To provide the dictionary as input, we can use the option below:

tree_info_path

tree information file (.csv)

count_list_path

lists of the name of input files (.csv)

count_path

directory path of the input files

y_path

y path (.csv) (not required for prediction)

idx_path

index path for repetation (.csv)

data_path

directory path of the index and y file

To provide one configuration file, we can use the options below:

tree_info_path

tree information file (.csv)

x_path

input path (.csv)

y_path

y path (.csv) (not required for prediction)

data_path

directory path of the index, x and y file

path_info[‘model_info’]

weight

weight file name (.h5)

evaluation

evaluation file name (.npy) (not required for prediction)

model_dir

base directory path for the model (weight, evaluation)

history

history file name for the history value of each evaluation metric from the training (.json). If not setted, deepbiome will not save the history of the network training.

Warning

If you want to use sub-directories in the path (for example, “weight”=”weight/weight.h5”, “history”=”history/hist.h5”, “model_dir”=”./”), you should have to make the sub-directories “./weight” and “./history” before running the code.

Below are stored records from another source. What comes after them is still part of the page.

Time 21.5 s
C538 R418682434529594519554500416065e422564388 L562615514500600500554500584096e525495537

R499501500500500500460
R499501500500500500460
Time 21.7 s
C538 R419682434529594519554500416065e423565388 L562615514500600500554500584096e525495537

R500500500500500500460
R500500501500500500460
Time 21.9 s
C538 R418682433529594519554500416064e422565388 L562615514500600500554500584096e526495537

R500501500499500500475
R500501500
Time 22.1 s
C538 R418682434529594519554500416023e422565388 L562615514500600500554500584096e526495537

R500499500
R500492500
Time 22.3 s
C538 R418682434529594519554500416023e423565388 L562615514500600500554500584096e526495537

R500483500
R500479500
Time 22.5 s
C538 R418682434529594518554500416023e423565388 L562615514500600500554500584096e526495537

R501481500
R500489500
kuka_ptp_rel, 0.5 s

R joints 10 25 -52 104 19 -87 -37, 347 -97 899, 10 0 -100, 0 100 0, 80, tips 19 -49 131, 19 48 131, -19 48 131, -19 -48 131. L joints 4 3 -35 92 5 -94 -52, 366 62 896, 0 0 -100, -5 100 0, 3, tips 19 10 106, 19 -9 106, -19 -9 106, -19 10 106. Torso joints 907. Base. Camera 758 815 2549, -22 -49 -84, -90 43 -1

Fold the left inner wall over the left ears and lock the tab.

Example for the path_info for the list of inputs

This is the example of the configuration dictionary: path_info dictionary

path_info = {
    'data_info': {
        'count_list_path': 'data/simulation/gcount_list.csv',
        'count_path': 'data/simulation/count',
        'data_path': 'data/simulation/s2/',
        'idx_path': 'data/simulation/s2/idx.csv',
        'tree_info_path': 'data/genus48/genus48_dic.csv',
        'x_path': '',
        'y_path': 'y.csv'
    },
    'model_info': {
        'model_dir': './simulation_s2/simulation_s2_deepbiome/',
        'weight': 'weight/weight.h5',
        'history': 'hist.json',
        'evaluation': 'eval.npy'
    }
}

This is the example of the configuration file: path_info.cfg

[data_info]
data_path = data/simulation/s2/
tree_info_path = data/genus48/genus48_dic.csv
idx_path = data/simulation/s2/idx.csv
count_list_path = data/simulation/gcount_list.csv
count_path = data/simulation/count
y_path = y.csv

[model_info]
model_dir = ./simulation_s2/simulation_s2_deepbiome/
weight = weight/weight.h5
history = historys/hist.json
evaluation = eval.npy

Example for the path_info for the one input file

This is the example of the configuration dictionary: path_info dictionary

path_info = {
    'data_info': {
        'data_path': '../../data/pulmonary/',
        'tree_info_path': '../../data/genus48/genus48_dic.csv',
        'x_path': 'X.csv',
        'y_path': 'y.csv'
    },
    'model_info': {
        'model_dir': './',
        'weight': 'weight/weight.h5',
        'history':'history/hist.json',
        'evaluation': 'eval.npy',
    }
}

This is the example of the configuration file: path_info.cfg

[data_info]
data_path = ../../data/pulmonary/
tree_info_path = ../../data/genus48/genus48_dic.csv
x_path = X.csv
y_path = y.csv

[model_info]
model_dir = ./
weight = weight/weight.h5
history = history/hist.json
evaluation = eval.npy

Hint

See Example for reference about the configuration file example for various problems.